Mulier Mulier Gallery is pleased to announce the opening of In the Labyrinth, a solo exhibition by Art & Language. The opening will take place on Wednesday, April 23, from 17:00 at Mulier Mulier Gallery Brussels, in the presence of the artist.
The drawings - a new series of twelve large-scale pencil drawings made between 2022 and 2024 by Michael Baldwin and Mel Ramsden - are arranged as three sets of four: views of the studio interior, views looking out from the studio, and views looking back at it from outside. The apparent subject is the Art & Language studio—a familiar place, inhabited daily—yet the images seem curiously out-of-kilter, unsettling, even unheimlich. In October 2024, a second group of drawings was initiated by Michael Baldwin, now working alone. By spring 2025, six new works had been completed. These drawings are all related to or evolving from the earlier ‘studio’ series, though they are also marked by significant differences.
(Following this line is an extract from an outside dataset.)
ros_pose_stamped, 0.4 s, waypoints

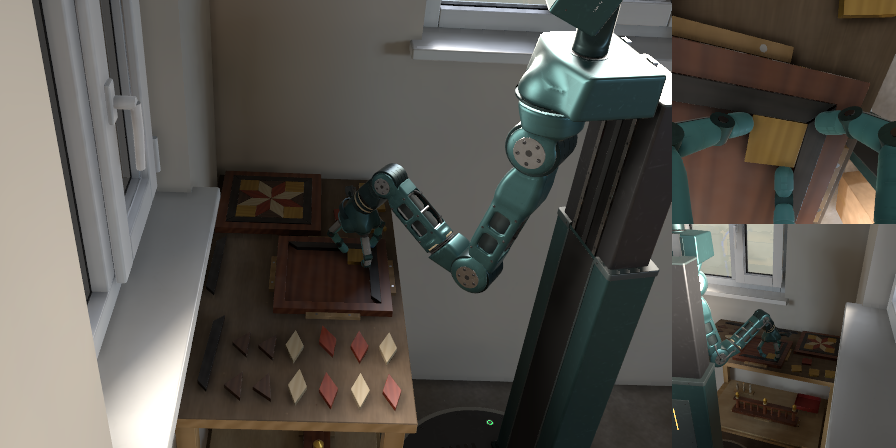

The works from the 'studio' series are not conventionally expressive, nor do they offer an ‘authored’ or singular viewpoint. Each drawing is assembled from four A3-format cotton sheets, covered in printed text, where image and language interfere with one another. The text derives from the Art & Language corpus, but its legibility varies: sometimes obscured by the drawing, sometimes smudged, sometimes surprisingly clear. Rather than pin down meaning, the drawings seem to tease out meanings—plural. They suggest that everything is normal, everything is okay—except that it isn’t. They resist quick readings, and reward slow looking. The second group of drawings by Michael Baldwin forms the principal subject of this Postscript. They can all be plausibly connected with the foregoing 'studio' series, though they are also marked by significant differences from it. They exemplify the perennial Art & Language problematic of ‘going-on’. In doing so they raise problems of the coherence of things like ‘series’, of notions of ‘transition’, of how production evolves, of how, by virtue of ‘going-on' (however broadly or narrowly that may be conceived), one can find oneself in a different place from where one started.
The opening will also mark the presentation of a new publication dedicated to In the Labyrinth.